The above cited cases establish that a witness may be cross-examined for the purpose of showing a motive to *528 give false testimony. That is a proper method of impeachment. In the instant case, the disallowed questions were relevant as to Ms. Carolina's motive. The disallowance of the questioning was particularly prejudicial here. The evidence consisted solely of testimony in which the witnesses for the two sides presented conflicting versions of the facts. The outcome therefore depended on the credibility of the witnesses. There were already indications that Ms. Carolina's testimony was not credible. Appellant was entitled to build on such weaknesses by exploring the witness' motive, Commonwealth v. Cheatham, supra. The disallowed questions, if they showed what Appellant expected them to show, would have been crucial in further weakening Ms. Carolina's testimony. A different outcome would quite possibly have resulted. The refusal to allow the questioning was reversible error.

The Order of the Superior Court is reversed and the case is remanded to the Court of Common Pleas for a new trial.

HUTCHINSON, J., files a concurring opinion.

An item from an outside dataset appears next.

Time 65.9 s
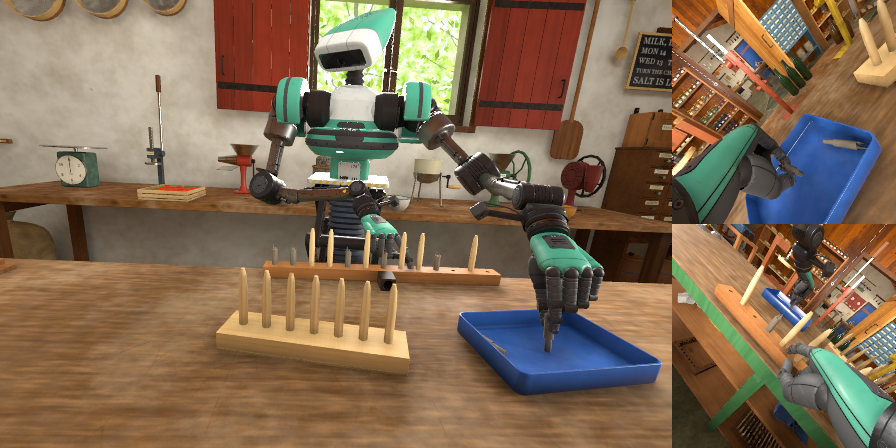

HUTCHINSON, Judge, concurring.

I concur in the result. I cannot agree with the implication in the majority opinion that cross-examination concerning past incidents which tend to show that a complainant was motivated by ill will in bringing the prosecution is always beyond the broad discretion the trial court has in determining when to permit or cut off cross-examination on collateral matters. See In Re Townsend's Estate, 430 Pa. 318, 241 A.2d 534 (1968); Downey v. Weston, 451 Pa. 259, 301 A.2d 635 (1973) (impeachment). The sole issue in this case was whether the appellant stole from the complainant. The facts and circumstances surrounding prior fights and disagreements were properly excluded as collateral. Nevertheless, I concur in the result because the complainant's prior conviction for aggravated assault on this appellant is so highly relevant and so easily proven or disproven that the trial judge abused his discretion in not permitting appellant to refer to it on cross-examination. Evidence of the *529 prior conviction could have been successfully segregated from the other collateral matters thus allowing the admission of the prior conviction without letting the collateral matters bury the issue of whether appellant was guilty of the crimes charged here.